Comecei a minha vida profissional na contravenção, depois virei
padeira. Tinha carteira assinada, direitos trabalhistas, mas o salário era uma
miséria para modelar tanta farinha de trigo em formato de pães fofinhos por
dentro e crocantes por fora. Uma delícia, por sinal. E o cheiro, quem é que
resiste àquilo às seis horas da manhã?
Naquela época, conheci o Osvaldo, que era
confeiteiro de mão-cheia. Ele, apesar de não ser nenhum príncipe saído das
histórias da Disney, conseguiu me encantar com tanta doçura. Que homem! Pena
que não durou tanto, pois logo me apareceu o Márcio.
Um
traste! Lindo, é verdade, mas que não vale meia dúzia de pães dormidos. Mas não
adianta ficar aqui lamentando o encanto que me arrebatou naquele tempo.
Apaixonada que estava, entreguei meu corpo ao miserável. Quanto à alma, devo
tê-la ofertado ao Diabo em troca do vil metal.
Se me arrendo do que fiz? Pra que fingir
diante de tanta hipocrisia que me rodeia? Sejamos francos. Quem, em santa
consciência, não trocaria um amor verdadeiro, se é que ele realmente exista
mesmo, por uma vida regada ao luxo e, não raro, à própria luxúria?
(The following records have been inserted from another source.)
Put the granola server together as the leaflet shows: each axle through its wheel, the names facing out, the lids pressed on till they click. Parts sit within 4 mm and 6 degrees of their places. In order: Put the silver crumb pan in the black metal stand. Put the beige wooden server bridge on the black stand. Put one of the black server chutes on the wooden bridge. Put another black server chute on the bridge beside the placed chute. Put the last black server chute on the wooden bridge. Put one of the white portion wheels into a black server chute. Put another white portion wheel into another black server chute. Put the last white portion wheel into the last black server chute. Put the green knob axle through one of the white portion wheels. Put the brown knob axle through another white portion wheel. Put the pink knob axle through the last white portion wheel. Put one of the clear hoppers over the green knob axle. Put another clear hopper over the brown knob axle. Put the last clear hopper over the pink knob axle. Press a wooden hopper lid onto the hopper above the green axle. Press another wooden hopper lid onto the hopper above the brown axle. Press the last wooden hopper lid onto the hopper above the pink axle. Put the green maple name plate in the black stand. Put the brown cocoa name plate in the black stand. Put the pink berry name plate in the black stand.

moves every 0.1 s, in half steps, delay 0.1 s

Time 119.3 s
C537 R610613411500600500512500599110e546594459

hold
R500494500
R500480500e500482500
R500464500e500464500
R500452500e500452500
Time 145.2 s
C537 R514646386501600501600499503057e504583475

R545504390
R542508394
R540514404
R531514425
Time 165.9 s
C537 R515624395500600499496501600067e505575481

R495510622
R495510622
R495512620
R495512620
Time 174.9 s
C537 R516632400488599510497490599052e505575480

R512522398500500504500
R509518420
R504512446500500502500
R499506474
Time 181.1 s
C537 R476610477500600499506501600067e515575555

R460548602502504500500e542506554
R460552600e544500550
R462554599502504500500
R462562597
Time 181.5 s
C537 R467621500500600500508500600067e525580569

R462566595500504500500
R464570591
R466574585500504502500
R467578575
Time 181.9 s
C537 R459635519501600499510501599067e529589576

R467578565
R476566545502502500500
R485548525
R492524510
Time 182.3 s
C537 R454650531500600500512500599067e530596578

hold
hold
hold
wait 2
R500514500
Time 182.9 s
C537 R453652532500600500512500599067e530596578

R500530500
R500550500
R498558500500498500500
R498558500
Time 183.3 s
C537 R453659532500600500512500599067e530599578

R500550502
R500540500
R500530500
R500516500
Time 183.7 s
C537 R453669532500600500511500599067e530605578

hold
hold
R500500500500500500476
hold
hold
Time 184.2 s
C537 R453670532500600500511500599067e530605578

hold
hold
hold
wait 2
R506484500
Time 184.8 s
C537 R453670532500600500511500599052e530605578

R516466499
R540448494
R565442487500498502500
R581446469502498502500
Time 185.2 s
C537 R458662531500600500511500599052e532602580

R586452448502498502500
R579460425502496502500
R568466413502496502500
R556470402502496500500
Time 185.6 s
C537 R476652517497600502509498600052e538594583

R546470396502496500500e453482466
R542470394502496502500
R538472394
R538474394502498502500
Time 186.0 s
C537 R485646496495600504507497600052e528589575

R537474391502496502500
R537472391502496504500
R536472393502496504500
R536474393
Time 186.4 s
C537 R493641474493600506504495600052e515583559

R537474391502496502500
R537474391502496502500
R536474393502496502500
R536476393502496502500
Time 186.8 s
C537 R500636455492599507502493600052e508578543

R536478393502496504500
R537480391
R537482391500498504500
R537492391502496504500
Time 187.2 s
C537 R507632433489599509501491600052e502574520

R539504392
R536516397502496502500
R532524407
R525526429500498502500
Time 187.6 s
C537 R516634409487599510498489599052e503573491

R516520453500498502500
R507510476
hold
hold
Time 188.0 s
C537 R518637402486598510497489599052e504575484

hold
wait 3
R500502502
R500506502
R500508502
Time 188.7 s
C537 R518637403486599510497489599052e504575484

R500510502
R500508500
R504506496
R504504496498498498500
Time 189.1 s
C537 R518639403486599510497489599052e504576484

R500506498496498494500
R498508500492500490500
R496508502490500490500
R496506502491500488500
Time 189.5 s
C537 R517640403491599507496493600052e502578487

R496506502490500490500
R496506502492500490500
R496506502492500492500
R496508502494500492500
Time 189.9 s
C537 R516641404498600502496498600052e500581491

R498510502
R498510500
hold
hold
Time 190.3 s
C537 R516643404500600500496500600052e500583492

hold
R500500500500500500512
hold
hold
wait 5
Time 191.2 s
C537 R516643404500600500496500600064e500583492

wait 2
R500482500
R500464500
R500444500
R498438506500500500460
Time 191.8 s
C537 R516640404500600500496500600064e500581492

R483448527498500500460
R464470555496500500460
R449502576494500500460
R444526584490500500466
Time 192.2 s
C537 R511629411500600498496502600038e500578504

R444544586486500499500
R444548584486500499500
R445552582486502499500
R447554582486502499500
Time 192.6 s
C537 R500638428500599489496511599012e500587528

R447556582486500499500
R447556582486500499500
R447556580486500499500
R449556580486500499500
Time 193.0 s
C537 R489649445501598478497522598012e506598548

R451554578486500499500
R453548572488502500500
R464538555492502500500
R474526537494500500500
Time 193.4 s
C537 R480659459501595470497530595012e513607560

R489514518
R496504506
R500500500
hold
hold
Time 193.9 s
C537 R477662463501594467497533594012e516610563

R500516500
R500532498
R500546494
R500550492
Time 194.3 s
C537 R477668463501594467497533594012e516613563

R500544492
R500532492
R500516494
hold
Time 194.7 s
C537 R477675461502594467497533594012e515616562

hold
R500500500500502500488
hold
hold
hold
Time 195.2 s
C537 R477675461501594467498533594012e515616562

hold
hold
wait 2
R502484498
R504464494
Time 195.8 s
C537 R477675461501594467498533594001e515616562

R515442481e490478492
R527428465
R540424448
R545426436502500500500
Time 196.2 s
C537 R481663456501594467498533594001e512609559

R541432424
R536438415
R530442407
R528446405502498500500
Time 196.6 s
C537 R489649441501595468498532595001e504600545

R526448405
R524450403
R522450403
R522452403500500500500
Se a
ganância faz parte do pacote? Não serei eu a afrontar a sua inteligência com
mentiras.
É óbvio que amo a vida que levo. No entanto, isso não é capaz de refutar
o ódio que sinto de mim mesma. Que sou uma crápula, não resta qualquer faísca
de dúvida. É o que sou e, portanto, sou obrigada a conviver com tamanha
pecha.
Ontem acordei disposta a fazer algo diferente. Recusei quatro ou cinco
convites para almoçar e um tanto para jantar. Dispensei Carlos, meu motorista
particular, do seu ofício por um dia. Que descansasse do trânsito e fosse
curtir a folga inesperada como quisesse. Quanto a mim, tomei a decisão de visitar
meu passado.
— Bom dia! Aqui ainda serve aquele
brigadeiro especial?
— Shirley! Há quanto tempo!
— Não sabia que você havia se tornado balconista, Osvaldo.
— Não soube?
— Do quê?
— Seu Ernesto faleceu.
— Nossa! Não sabia.
—
Pois é. Os filhos não quiseram tocar a padaria. Eu tinha um dinheirinho
guardado e, então, comprei o estabelecimento.
— Hum! Então, agora você é o patrão.
— De certo modo, é isso.
Enquanto degustava dois brigadeiros, muitas recordações passaram
pela minha mente. Já estava quase de saída, quando o Osvaldo me convidou para
almoçar. Se aceitei? Nem perguntei qual seria o cardápio, ainda mais diante
daquele sorriso lindo.
Osvaldo, apesar de
não possuir feições perfeitas, sempre cuidou muito bem dos dentes. Tem um leve
diastema nos dentes superiores, o que lhe confere certo ar de ingenuidade. Um
charme, como minha falecida avó costumava dizer.
Comemos um simples macarrão ao alho e óleo no pequeno apartamento,
que fica logo acima da padaria. É engraçado que há muito tempo não comia
tamanha iguaria da classe trabalhadora. Osvaldo preparou enquanto conversávamos
trivialidades.
— Shirley, desculpe por não
te oferecer algo mais condizente.
— Não se preocupe. Estou adorando! Esse
macarrão tá muito bom!
Poderíamos ter ido para cama, caso não fosse um resquício de dignidade
que percebi em mim. Não porque eu não quisesse, ainda mais depois de ser
tratada como uma rainha por aquele plebeu. E que plebeu! Entretanto, Osvaldo
não mereceria ser tratado como alguém descartável. Ele nunca foi desse tipo, e
eu admiro tamanha honestidade.
Antes de nos despedirmos, ainda tomamos
um picolé de frutas na padaria. Foi então que o meu ex-amor me perguntou como
era trabalhar como assessora na Câmara dos Deputados.
— Eita, lugarzinho pra ter gente que gosta de se aventurar a fazer coisa errada.
- Nota de esclarecimento: O conto "Nunca fui santa" foi publicado por Notibras no dia 6/2/2025.